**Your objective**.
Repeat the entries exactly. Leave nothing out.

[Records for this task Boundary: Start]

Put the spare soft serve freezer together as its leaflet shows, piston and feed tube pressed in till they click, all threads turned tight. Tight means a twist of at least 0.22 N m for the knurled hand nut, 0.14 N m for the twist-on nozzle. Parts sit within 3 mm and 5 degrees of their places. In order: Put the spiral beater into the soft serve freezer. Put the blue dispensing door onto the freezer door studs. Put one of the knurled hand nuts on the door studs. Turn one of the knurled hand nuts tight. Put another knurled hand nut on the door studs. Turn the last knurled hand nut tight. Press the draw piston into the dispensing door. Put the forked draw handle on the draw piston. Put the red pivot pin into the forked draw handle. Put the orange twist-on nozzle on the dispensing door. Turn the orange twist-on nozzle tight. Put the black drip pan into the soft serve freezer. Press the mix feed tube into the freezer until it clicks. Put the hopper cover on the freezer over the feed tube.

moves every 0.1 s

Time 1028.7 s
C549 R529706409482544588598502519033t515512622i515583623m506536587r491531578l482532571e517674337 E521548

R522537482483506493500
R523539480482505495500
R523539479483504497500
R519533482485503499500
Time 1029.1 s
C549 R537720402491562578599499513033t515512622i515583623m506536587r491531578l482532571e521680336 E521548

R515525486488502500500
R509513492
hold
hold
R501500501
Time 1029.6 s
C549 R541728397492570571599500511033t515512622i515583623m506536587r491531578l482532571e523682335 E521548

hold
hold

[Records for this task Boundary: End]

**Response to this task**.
Put the spare soft serve freezer together as its leaflet shows, piston and feed tube pressed in till they click, all threads turned tight. Tight means a twist of at least 0.22 N m for the knurled hand nut, 0.14 N m for the twist-on nozzle. Parts sit within 3 mm and 5 degrees of their places. In order: Put the spiral beater into the soft serve freezer. Put the blue dispensing door onto the freezer door studs. Put one of the knurled hand nuts on the door studs. Turn one of the knurled hand nuts tight. Put another knurled hand nut on the door studs. Turn the last knurled hand nut tight. Press the draw piston into the dispensing door. Put the forked draw handle on the draw piston. Put the red pivot pin into the forked draw handle. Put the orange twist-on nozzle on the dispensing door. Turn the orange twist-on nozzle tight. Put the black drip pan into the soft serve freezer. Press the mix feed tube into the freezer until it clicks. Put the hopper cover on the freezer over the feed tube.

moves every 0.1 s

Time 1028.7 s
C549 R529706409482544588598502519033t515512622i515583623m506536587r491531578l482532571e517674337 E521548

R522537482483506493500
R523539480482505495500
R523539479483504497500
R519533482485503499500
Time 1029.1 s
C549 R537720402491562578599499513033t515512622i515583623m506536587r491531578l482532571e521680336 E521548

R515525486488502500500
R509513492
hold
hold
R501500501
Time 1029.6 s
C549 R541728397492570571599500511033t515512622i515583623m506536587r491531578l482532571e523682335 E521548

hold
hold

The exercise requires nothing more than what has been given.